Compulsory vaccination debate: SPD presents schedule – decision in March

Decision in March
SPD presents schedule for mandatory vaccination – shortly before Scholz’s first government survey

SPD parliamentary group leader Rolf Mützenich (l) presents the schedule for mandatory vaccination shortly before the important appearance of Chancellor Olaf Scholz (r)

© Kay Nietfeld / DPA

In the heated vaccination debate, the SPD has now presented a timetable. At the end of January, SPD MPs should make a specific proposal – the final decision should then be made in March.

In the debate about a general corona vaccination obligation, Chancellor Olaf Scholz is coming under increasing pressure. The CDU / CSU opposition had accused him of weak leadership and demanded a schedule. Scholz’s party has now presented this shortly before the Chancellor will answer questions from MPs in the Bundestag for the first time this Wednesday. At the end of January, SPD MPs are to make a specific proposal, as parliamentary group leader Rolf Mützenich announced on Tuesday in Berlin.

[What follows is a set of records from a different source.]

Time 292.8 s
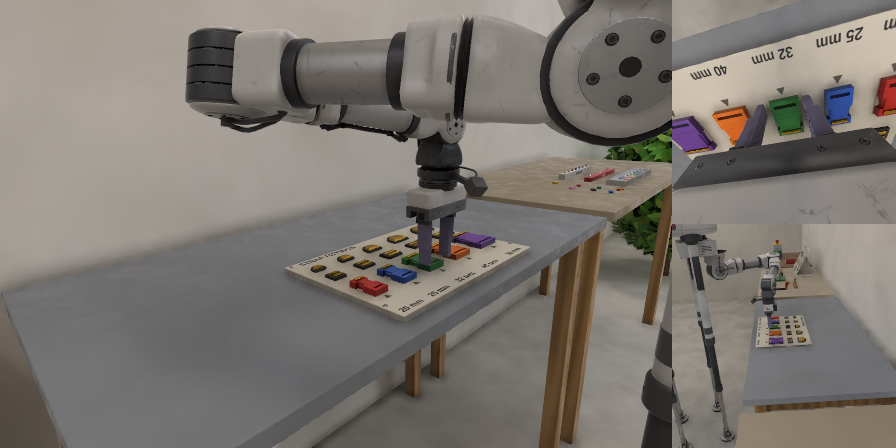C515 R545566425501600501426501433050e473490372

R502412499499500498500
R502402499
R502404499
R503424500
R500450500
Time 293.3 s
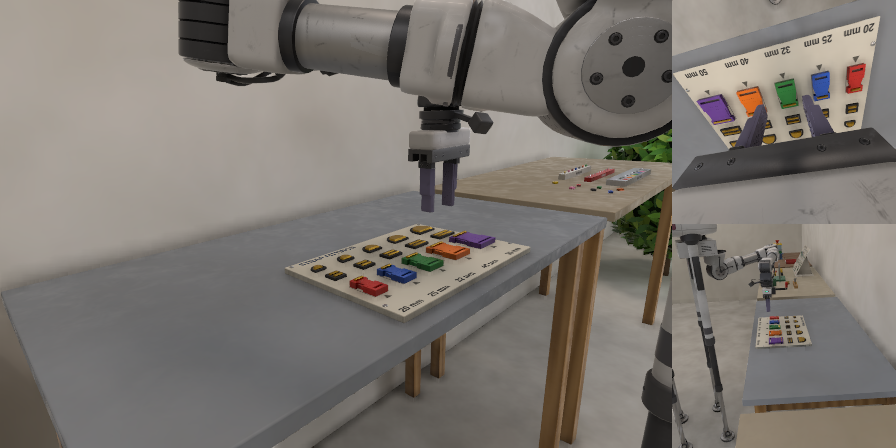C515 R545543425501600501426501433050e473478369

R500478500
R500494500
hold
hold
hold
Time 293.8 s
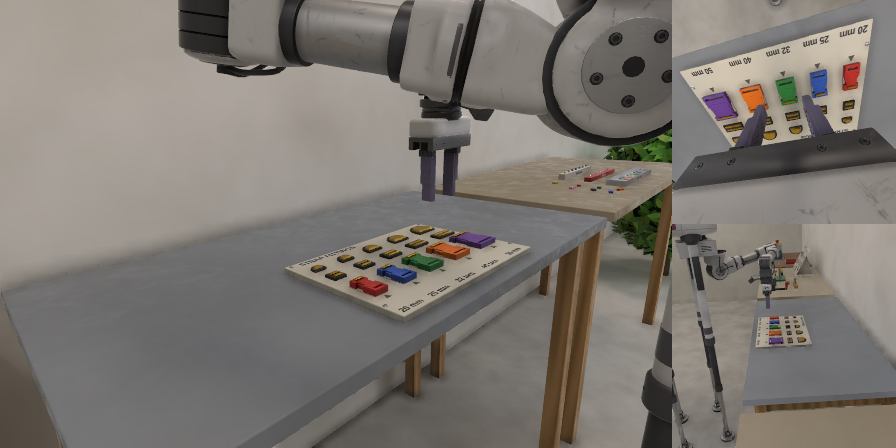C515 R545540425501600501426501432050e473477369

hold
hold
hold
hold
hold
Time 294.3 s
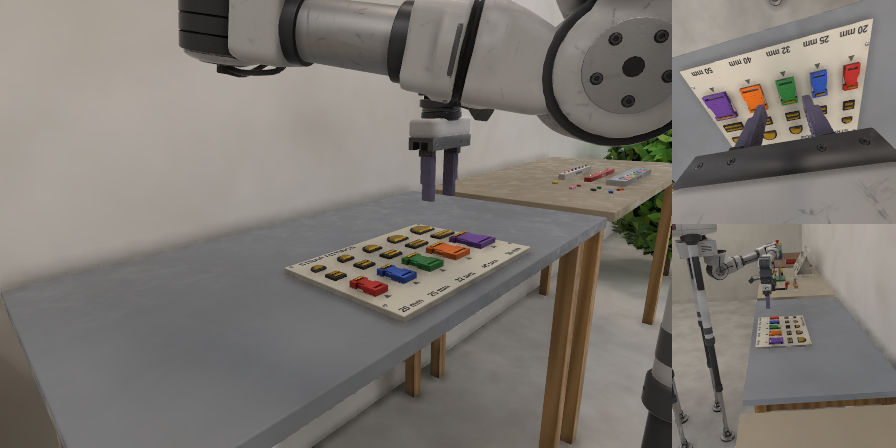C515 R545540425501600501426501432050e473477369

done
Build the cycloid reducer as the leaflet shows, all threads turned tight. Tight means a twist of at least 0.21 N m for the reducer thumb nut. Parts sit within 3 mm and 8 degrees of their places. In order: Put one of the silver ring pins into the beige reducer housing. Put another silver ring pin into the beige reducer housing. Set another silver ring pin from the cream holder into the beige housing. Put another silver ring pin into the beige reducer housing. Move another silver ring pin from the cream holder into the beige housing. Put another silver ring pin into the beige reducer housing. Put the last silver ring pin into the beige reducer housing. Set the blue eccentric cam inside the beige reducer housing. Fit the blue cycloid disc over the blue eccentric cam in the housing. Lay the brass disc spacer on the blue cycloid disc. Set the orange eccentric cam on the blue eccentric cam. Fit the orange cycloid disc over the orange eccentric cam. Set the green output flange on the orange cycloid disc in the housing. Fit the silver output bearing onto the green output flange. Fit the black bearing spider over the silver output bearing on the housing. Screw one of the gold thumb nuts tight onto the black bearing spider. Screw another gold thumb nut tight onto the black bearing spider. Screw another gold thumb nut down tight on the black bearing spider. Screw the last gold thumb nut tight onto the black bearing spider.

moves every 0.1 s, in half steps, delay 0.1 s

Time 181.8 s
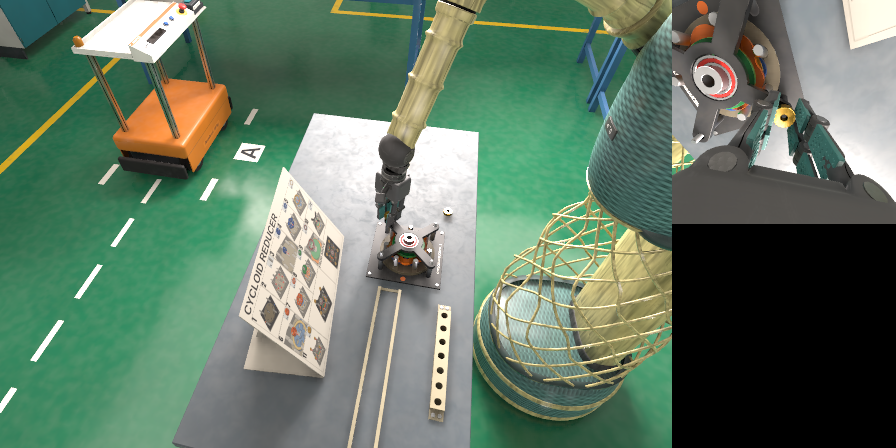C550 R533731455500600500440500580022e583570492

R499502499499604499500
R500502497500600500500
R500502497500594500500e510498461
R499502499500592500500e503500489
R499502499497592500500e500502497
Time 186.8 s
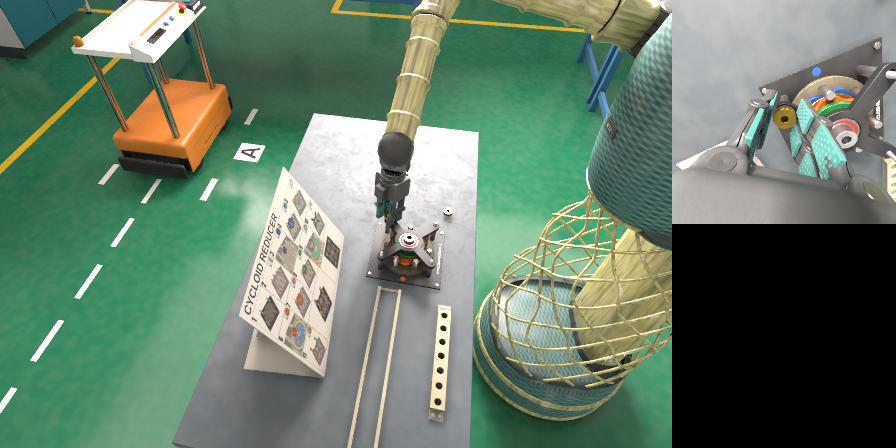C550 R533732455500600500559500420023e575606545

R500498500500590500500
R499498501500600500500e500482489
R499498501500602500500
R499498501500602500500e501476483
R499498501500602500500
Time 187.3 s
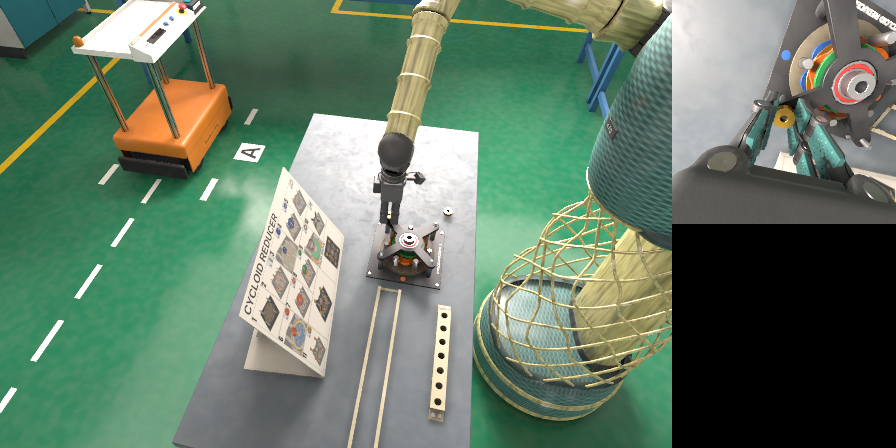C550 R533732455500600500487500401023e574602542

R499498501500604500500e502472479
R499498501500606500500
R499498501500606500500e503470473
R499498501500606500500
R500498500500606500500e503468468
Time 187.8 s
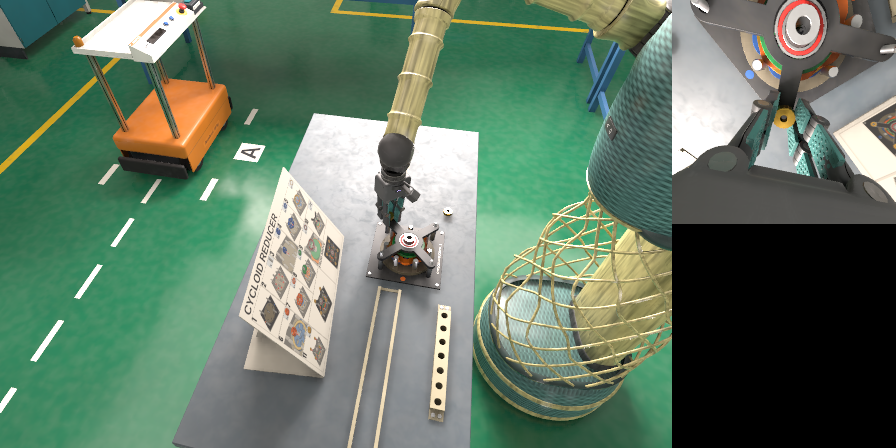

According to this, SPD MPs are to present key points for a draft law in two weeks immediately after the first “orientation debate” on mandatory vaccination in parliament. These should then be the basis for a group proposal together with parliamentarians from other parliamentary groups. Parliament shouldn’t take more than two months to reach a decision in the Bundestag, said Mützenich: “We’ll have that finalized in March, of course.” Last year, Scholz had spoken out in favor of a general mandatory vaccination in early February or early March.

Patient advocates criticize compulsory vaccination

The Ampel-Coalition had agreed that the MPs could freely decide whether to be vaccinated without having to adhere to a certain group line. From the ranks of the SPD, Greens and FDP there has so far only been one application by members of the Bundestag Vice President Wolfgang Kubicki of the FDP, in which a vaccination requirement is rejected.

Criticism also comes from the German Foundation for Patient Protection. “The discussion about the compulsory vaccination is currently overshadowing everything. But whether it will really come is becoming more and more improbable from day to day,” said Eugen Brysch, chairman of the German Foundation for Patient Protection of the editorial network Germany (RND). “Even if the Chancellor has made vaccination a top priority, Olaf Scholz should now have the size to turn back. Because more urgent issues have been postponed for far too long.”

The questions about vaccination are very complex, said Brysch. Anyone who wants to get started now must also explain how the exit from duty will be possible. “And that against the background that neither virus variants can be stopped in the future, nor will vaccination lead to sterile immunity,” argued the patient advocate. It is clear, however, that the vaccination is the best protection for yourself.

72 percent of Germans vaccinated

Proponents consider mandatory vaccination to be necessary because the vaccination rate is too low to contain the pandemic in the long term. 72 percent of the population have full basic protection with the mostly necessary second injection. More than 43 percent have also received a booster vaccination, which is considered important for effective protection against the more contagious virus variant Omikron. Slightly less than 75 percent received at least one injection.

A legal framework for the planned new corona quarantine rules is to be sealed this week. In the future, among other things, “boosted” with booster vaccinations will be exempt from quarantine as a contact person for infected people. The Federal Cabinet is to deal with a corresponding ordinance this Wednesday, as the Ministry of Health said on Tuesday evening. It should then come to the Bundestag on Thursday and finally to the Bundesrat on Friday. Ultimately, the quarantine rules must be implemented by the federal states.

The federal and state governments agreed on the new regulations last week, also with a view to the spread of the new Omikron virus variant. In general, segregation times should be shortened. The Robert Koch Institute (RKI) should also publish updated recommendations on Friday, as the ministry said.

According to an RKI draft, the quarantine for contact persons of infected people and the isolation, if you are sick yourself, should be based on a “seven-day rule”: You can end after seven days if you come up with a negative PCR- or quick test “free tests”. Without a test, they should take ten days in the future.